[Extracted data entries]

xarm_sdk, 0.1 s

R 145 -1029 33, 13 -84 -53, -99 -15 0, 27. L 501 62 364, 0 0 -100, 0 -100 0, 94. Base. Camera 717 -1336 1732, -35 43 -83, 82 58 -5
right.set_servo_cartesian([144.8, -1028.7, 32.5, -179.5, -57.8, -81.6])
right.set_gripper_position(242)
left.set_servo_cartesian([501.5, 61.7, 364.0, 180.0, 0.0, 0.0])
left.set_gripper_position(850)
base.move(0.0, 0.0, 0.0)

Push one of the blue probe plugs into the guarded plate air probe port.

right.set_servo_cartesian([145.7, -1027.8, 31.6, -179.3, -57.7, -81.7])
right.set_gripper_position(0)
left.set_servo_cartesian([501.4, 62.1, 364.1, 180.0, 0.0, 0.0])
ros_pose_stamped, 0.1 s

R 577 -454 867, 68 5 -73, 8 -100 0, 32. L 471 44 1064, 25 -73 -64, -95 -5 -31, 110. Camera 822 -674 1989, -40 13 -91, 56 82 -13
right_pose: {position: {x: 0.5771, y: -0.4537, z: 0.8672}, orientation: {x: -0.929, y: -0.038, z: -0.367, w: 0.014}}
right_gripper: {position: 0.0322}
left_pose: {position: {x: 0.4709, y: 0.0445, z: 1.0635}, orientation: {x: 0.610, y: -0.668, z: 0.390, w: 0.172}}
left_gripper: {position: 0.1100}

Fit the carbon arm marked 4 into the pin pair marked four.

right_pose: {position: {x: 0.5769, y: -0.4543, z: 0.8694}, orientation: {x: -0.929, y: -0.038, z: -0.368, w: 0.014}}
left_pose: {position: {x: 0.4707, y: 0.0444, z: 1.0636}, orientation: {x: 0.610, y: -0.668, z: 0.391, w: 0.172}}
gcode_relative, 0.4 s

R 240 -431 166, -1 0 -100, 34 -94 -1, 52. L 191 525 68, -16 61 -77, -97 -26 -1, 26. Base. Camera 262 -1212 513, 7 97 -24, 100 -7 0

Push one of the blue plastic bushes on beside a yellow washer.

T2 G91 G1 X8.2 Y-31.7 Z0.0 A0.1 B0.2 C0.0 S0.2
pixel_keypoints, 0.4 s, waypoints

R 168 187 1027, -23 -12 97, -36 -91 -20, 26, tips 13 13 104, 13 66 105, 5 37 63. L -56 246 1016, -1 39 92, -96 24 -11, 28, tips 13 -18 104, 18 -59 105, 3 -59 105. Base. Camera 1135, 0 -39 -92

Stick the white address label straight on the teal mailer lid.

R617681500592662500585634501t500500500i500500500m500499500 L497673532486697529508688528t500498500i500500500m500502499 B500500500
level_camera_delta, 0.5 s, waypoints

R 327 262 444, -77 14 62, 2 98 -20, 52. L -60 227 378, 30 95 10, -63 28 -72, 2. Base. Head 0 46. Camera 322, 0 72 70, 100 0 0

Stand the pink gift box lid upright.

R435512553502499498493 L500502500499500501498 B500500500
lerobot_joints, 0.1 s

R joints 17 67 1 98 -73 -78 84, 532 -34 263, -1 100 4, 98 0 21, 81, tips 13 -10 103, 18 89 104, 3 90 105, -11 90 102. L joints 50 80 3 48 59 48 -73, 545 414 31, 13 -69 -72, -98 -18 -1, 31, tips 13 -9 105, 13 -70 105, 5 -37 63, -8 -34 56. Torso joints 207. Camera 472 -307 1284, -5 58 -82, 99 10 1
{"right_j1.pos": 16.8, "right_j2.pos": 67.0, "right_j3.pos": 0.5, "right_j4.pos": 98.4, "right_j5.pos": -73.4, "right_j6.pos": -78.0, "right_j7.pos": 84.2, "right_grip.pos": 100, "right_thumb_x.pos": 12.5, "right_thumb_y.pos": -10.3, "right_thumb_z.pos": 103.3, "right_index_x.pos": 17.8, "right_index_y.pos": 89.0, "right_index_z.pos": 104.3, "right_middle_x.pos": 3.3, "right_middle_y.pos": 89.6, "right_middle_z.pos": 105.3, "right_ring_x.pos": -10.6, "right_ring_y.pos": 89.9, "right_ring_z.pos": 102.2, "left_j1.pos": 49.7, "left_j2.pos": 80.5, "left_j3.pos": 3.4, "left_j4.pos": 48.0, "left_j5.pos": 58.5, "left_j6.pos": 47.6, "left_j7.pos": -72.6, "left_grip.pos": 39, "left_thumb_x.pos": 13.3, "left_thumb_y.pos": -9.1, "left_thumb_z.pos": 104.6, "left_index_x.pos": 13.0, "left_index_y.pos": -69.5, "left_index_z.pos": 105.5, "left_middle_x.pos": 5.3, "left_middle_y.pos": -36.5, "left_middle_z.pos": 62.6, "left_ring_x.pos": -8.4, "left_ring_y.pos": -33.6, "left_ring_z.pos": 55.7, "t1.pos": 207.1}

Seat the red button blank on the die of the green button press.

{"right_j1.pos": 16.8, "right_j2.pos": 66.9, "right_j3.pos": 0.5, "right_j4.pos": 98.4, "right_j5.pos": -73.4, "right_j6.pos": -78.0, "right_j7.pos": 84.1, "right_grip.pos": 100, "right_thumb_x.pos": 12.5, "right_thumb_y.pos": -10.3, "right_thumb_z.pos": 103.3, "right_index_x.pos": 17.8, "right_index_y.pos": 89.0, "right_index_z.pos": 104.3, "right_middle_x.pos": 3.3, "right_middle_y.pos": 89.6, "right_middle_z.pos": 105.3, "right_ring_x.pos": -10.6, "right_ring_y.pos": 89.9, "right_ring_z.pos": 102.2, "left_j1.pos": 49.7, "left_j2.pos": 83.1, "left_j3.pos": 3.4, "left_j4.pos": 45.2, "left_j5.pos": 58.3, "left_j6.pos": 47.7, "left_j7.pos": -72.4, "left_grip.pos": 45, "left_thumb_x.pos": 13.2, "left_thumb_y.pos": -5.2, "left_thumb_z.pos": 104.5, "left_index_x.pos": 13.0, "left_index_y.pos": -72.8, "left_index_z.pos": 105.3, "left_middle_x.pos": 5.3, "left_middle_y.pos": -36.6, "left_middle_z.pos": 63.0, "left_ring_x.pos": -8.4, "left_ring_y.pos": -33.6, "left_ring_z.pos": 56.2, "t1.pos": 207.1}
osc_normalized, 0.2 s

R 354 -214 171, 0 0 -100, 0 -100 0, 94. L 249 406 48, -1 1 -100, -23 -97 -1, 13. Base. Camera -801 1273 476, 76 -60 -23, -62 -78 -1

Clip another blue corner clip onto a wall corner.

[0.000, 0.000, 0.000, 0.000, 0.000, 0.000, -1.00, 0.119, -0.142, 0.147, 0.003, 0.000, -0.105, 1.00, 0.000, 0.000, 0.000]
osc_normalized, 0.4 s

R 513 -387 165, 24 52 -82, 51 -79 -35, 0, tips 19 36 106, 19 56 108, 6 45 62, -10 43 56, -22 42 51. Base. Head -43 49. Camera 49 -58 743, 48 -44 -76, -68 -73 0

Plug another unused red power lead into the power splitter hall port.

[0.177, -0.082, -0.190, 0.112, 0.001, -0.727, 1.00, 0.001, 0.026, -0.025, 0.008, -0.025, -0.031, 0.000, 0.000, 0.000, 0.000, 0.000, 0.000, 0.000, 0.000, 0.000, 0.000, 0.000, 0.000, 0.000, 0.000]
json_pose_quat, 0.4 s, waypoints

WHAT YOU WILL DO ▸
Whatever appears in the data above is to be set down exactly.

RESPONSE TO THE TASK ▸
xarm_sdk, 0.1 s

R 145 -1029 33, 13 -84 -53, -99 -15 0, 27. L 501 62 364, 0 0 -100, 0 -100 0, 94. Base. Camera 717 -1336 1732, -35 43 -83, 82 58 -5
right.set_servo_cartesian([144.8, -1028.7, 32.5, -179.5, -57.8, -81.6])
right.set_gripper_position(242)
left.set_servo_cartesian([501.5, 61.7, 364.0, 180.0, 0.0, 0.0])
left.set_gripper_position(850)
base.move(0.0, 0.0, 0.0)

Push one of the blue probe plugs into the guarded plate air probe port.

right.set_servo_cartesian([145.7, -1027.8, 31.6, -179.3, -57.7, -81.7])
right.set_gripper_position(0)
left.set_servo_cartesian([501.4, 62.1, 364.1, 180.0, 0.0, 0.0])
ros_pose_stamped, 0.1 s

R 577 -454 867, 68 5 -73, 8 -100 0, 32. L 471 44 1064, 25 -73 -64, -95 -5 -31, 110. Camera 822 -674 1989, -40 13 -91, 56 82 -13
right_pose: {position: {x: 0.5771, y: -0.4537, z: 0.8672}, orientation: {x: -0.929, y: -0.038, z: -0.367, w: 0.014}}
right_gripper: {position: 0.0322}
left_pose: {position: {x: 0.4709, y: 0.0445, z: 1.0635}, orientation: {x: 0.610, y: -0.668, z: 0.390, w: 0.172}}
left_gripper: {position: 0.1100}

Fit the carbon arm marked 4 into the pin pair marked four.

right_pose: {position: {x: 0.5769, y: -0.4543, z: 0.8694}, orientation: {x: -0.929, y: -0.038, z: -0.368, w: 0.014}}
left_pose: {position: {x: 0.4707, y: 0.0444, z: 1.0636}, orientation: {x: 0.610, y: -0.668, z: 0.391, w: 0.172}}
gcode_relative, 0.4 s

R 240 -431 166, -1 0 -100, 34 -94 -1, 52. L 191 525 68, -16 61 -77, -97 -26 -1, 26. Base. Camera 262 -1212 513, 7 97 -24, 100 -7 0

Push one of the blue plastic bushes on beside a yellow washer.

T2 G91 G1 X8.2 Y-31.7 Z0.0 A0.1 B0.2 C0.0 S0.2
pixel_keypoints, 0.4 s, waypoints

R 168 187 1027, -23 -12 97, -36 -91 -20, 26, tips 13 13 104, 13 66 105, 5 37 63. L -56 246 1016, -1 39 92, -96 24 -11, 28, tips 13 -18 104, 18 -59 105, 3 -59 105. Base. Camera 1135, 0 -39 -92

Stick the white address label straight on the teal mailer lid.

R617681500592662500585634501t500500500i500500500m500499500 L497673532486697529508688528t500498500i500500500m500502499 B500500500
level_camera_delta, 0.5 s, waypoints

R 327 262 444, -77 14 62, 2 98 -20, 52. L -60 227 378, 30 95 10, -63 28 -72, 2. Base. Head 0 46. Camera 322, 0 72 70, 100 0 0

Stand the pink gift box lid upright.

R435512553502499498493 L500502500499500501498 B500500500
lerobot_joints, 0.1 s

R joints 17 67 1 98 -73 -78 84, 532 -34 263, -1 100 4, 98 0 21, 81, tips 13 -10 103, 18 89 104, 3 90 105, -11 90 102. L joints 50 80 3 48 59 48 -73, 545 414 31, 13 -69 -72, -98 -18 -1, 31, tips 13 -9 105, 13 -70 105, 5 -37 63, -8 -34 56. Torso joints 207. Camera 472 -307 1284, -5 58 -82, 99 10 1
{"right_j1.pos": 16.8, "right_j2.pos": 67.0, "right_j3.pos": 0.5, "right_j4.pos": 98.4, "right_j5.pos": -73.4, "right_j6.pos": -78.0, "right_j7.pos": 84.2, "right_grip.pos": 100, "right_thumb_x.pos": 12.5, "right_thumb_y.pos": -10.3, "right_thumb_z.pos": 103.3, "right_index_x.pos": 17.8, "right_index_y.pos": 89.0, "right_index_z.pos": 104.3, "right_middle_x.pos": 3.3, "right_middle_y.pos": 89.6, "right_middle_z.pos": 105.3, "right_ring_x.pos": -10.6, "right_ring_y.pos": 89.9, "right_ring_z.pos": 102.2, "left_j1.pos": 49.7, "left_j2.pos": 80.5, "left_j3.pos": 3.4, "left_j4.pos": 48.0, "left_j5.pos": 58.5, "left_j6.pos": 47.6, "left_j7.pos": -72.6, "left_grip.pos": 39, "left_thumb_x.pos": 13.3, "left_thumb_y.pos": -9.1, "left_thumb_z.pos": 104.6, "left_index_x.pos": 13.0, "left_index_y.pos": -69.5, "left_index_z.pos": 105.5, "left_middle_x.pos": 5.3, "left_middle_y.pos": -36.5, "left_middle_z.pos": 62.6, "left_ring_x.pos": -8.4, "left_ring_y.pos": -33.6, "left_ring_z.pos": 55.7, "t1.pos": 207.1}

Seat the red button blank on the die of the green button press.

{"right_j1.pos": 16.8, "right_j2.pos": 66.9, "right_j3.pos": 0.5, "right_j4.pos": 98.4, "right_j5.pos": -73.4, "right_j6.pos": -78.0, "right_j7.pos": 84.1, "right_grip.pos": 100, "right_thumb_x.pos": 12.5, "right_thumb_y.pos": -10.3, "right_thumb_z.pos": 103.3, "right_index_x.pos": 17.8, "right_index_y.pos": 89.0, "right_index_z.pos": 104.3, "right_middle_x.pos": 3.3, "right_middle_y.pos": 89.6, "right_middle_z.pos": 105.3, "right_ring_x.pos": -10.6, "right_ring_y.pos": 89.9, "right_ring_z.pos": 102.2, "left_j1.pos": 49.7, "left_j2.pos": 83.1, "left_j3.pos": 3.4, "left_j4.pos": 45.2, "left_j5.pos": 58.3, "left_j6.pos": 47.7, "left_j7.pos": -72.4, "left_grip.pos": 45, "left_thumb_x.pos": 13.2, "left_thumb_y.pos": -5.2, "left_thumb_z.pos": 104.5, "left_index_x.pos": 13.0, "left_index_y.pos": -72.8, "left_index_z.pos": 105.3, "left_middle_x.pos": 5.3, "left_middle_y.pos": -36.6, "left_middle_z.pos": 63.0, "left_ring_x.pos": -8.4, "left_ring_y.pos": -33.6, "left_ring_z.pos": 56.2, "t1.pos": 207.1}
osc_normalized, 0.2 s

R 354 -214 171, 0 0 -100, 0 -100 0, 94. L 249 406 48, -1 1 -100, -23 -97 -1, 13. Base. Camera -801 1273 476, 76 -60 -23, -62 -78 -1

Clip another blue corner clip onto a wall corner.

[0.000, 0.000, 0.000, 0.000, 0.000, 0.000, -1.00, 0.119, -0.142, 0.147, 0.003, 0.000, -0.105, 1.00, 0.000, 0.000, 0.000]
osc_normalized, 0.4 s

R 513 -387 165, 24 52 -82, 51 -79 -35, 0, tips 19 36 106, 19 56 108, 6 45 62, -10 43 56, -22 42 51. Base. Head -43 49. Camera 49 -58 743, 48 -44 -76, -68 -73 0

Plug another unused red power lead into the power splitter hall port.

[0.177, -0.082, -0.190, 0.112, 0.001, -0.727, 1.00, 0.001, 0.026, -0.025, 0.008, -0.025, -0.031, 0.000, 0.000, 0.000, 0.000, 0.000, 0.000, 0.000, 0.000, 0.000, 0.000, 0.000, 0.000, 0.000, 0.000]
json_pose_quat, 0.4 s, waypoints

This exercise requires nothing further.